- Cover of the issue.

Publication information
- Publisher: Marvel Comics
- Genre: Spy, superhero;
- Publication date: February – February 1995
- No. of issues: 1
- Main character(s): Captain America Nick Fury

Creative team
- Written by: Howard Chaykin Ben Schwartz
- Penciller: Andrew Currie
- Inker: Thomas 'Tom' Palmer Sr.
- Letterer: John Costanza
- Colorist: Joe Rosas
- Editor(s): Michael 'Mike' Marts Nelson 'Nel' Yomtov

= Captain America and Nick Fury: Blood Truce =

1995 comic book one-shot

Captain America and Nick Fury: Blood Truce, also known as Captain America/Nick Fury: Blood Truce, is a fortyeight page comic book one-shot published by Marvel Comics in 1995.

==Publication history==
The one-shot was written by Howard Chaykin, who had worked on many other Nick Fury projects before and Ben Schwartz.
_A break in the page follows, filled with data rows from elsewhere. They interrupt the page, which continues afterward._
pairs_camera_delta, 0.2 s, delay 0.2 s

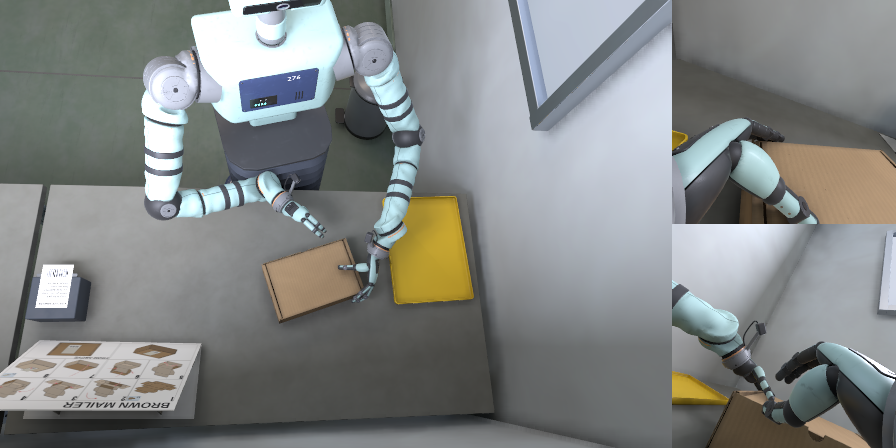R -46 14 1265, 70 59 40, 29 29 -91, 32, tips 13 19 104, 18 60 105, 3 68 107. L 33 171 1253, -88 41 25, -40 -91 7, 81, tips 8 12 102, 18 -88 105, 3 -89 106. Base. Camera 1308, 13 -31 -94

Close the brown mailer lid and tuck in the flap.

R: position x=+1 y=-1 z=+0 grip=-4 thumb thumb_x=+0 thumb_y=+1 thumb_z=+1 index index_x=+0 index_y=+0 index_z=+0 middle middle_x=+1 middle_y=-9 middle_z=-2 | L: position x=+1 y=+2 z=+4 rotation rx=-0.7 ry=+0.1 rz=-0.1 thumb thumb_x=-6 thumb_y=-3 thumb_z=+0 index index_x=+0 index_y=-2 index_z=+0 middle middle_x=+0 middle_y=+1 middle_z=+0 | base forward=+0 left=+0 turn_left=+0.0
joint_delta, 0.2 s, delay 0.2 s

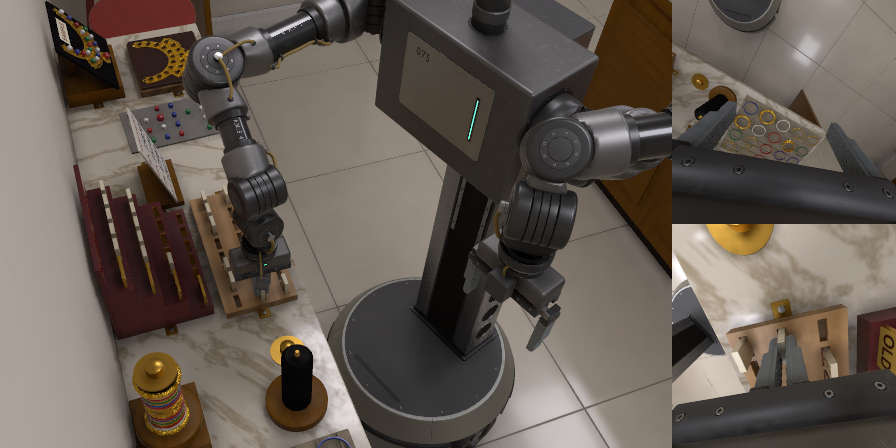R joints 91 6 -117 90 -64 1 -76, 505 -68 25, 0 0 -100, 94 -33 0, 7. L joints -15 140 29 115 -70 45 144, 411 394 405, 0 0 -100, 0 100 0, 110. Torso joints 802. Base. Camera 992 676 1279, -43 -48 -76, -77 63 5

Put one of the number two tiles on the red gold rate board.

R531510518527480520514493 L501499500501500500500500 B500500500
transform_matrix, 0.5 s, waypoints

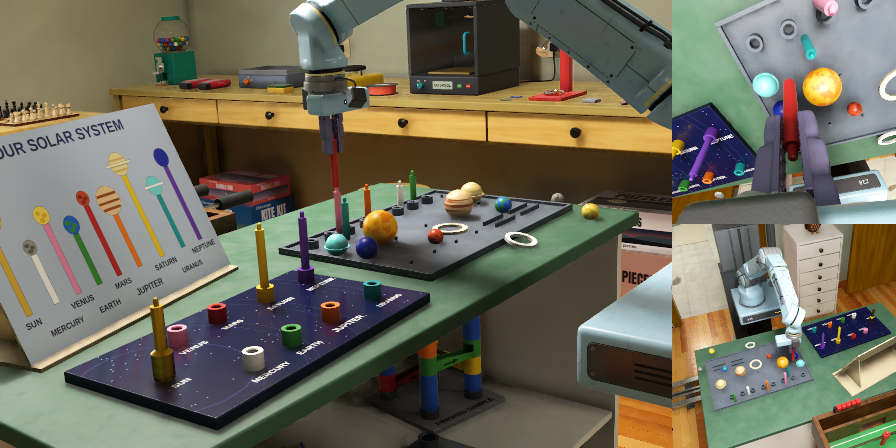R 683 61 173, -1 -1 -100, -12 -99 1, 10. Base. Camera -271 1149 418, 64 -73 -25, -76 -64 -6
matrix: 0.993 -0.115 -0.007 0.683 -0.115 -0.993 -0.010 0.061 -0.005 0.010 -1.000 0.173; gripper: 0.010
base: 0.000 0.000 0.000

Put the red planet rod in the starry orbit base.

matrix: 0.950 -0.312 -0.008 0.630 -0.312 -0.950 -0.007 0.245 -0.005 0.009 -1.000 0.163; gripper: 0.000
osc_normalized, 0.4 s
It was published on February 1, 1995.

==Plot==
Captain America and Nick Fury uncover a rogue faction of S.H.I.E.L.D. operatives determined to undermine a delicate international situation brought about by the defection of former KGB interrogator Dimitri Panshin. The rogue faction seek to make Panshin pay for his crimes. Only by siding with the Titanium Man, and A.I.M., can they save the world from an onslaught of nuclear holocaust.

==Reception==
The reviewer of NickFuryAgentofShield.com stated that although the comic features a lot of common tropes of Nick Fury stories it has some really nice art and dialogue. The book was ranked second on Diamonds highest selling paperbacks in February 1995.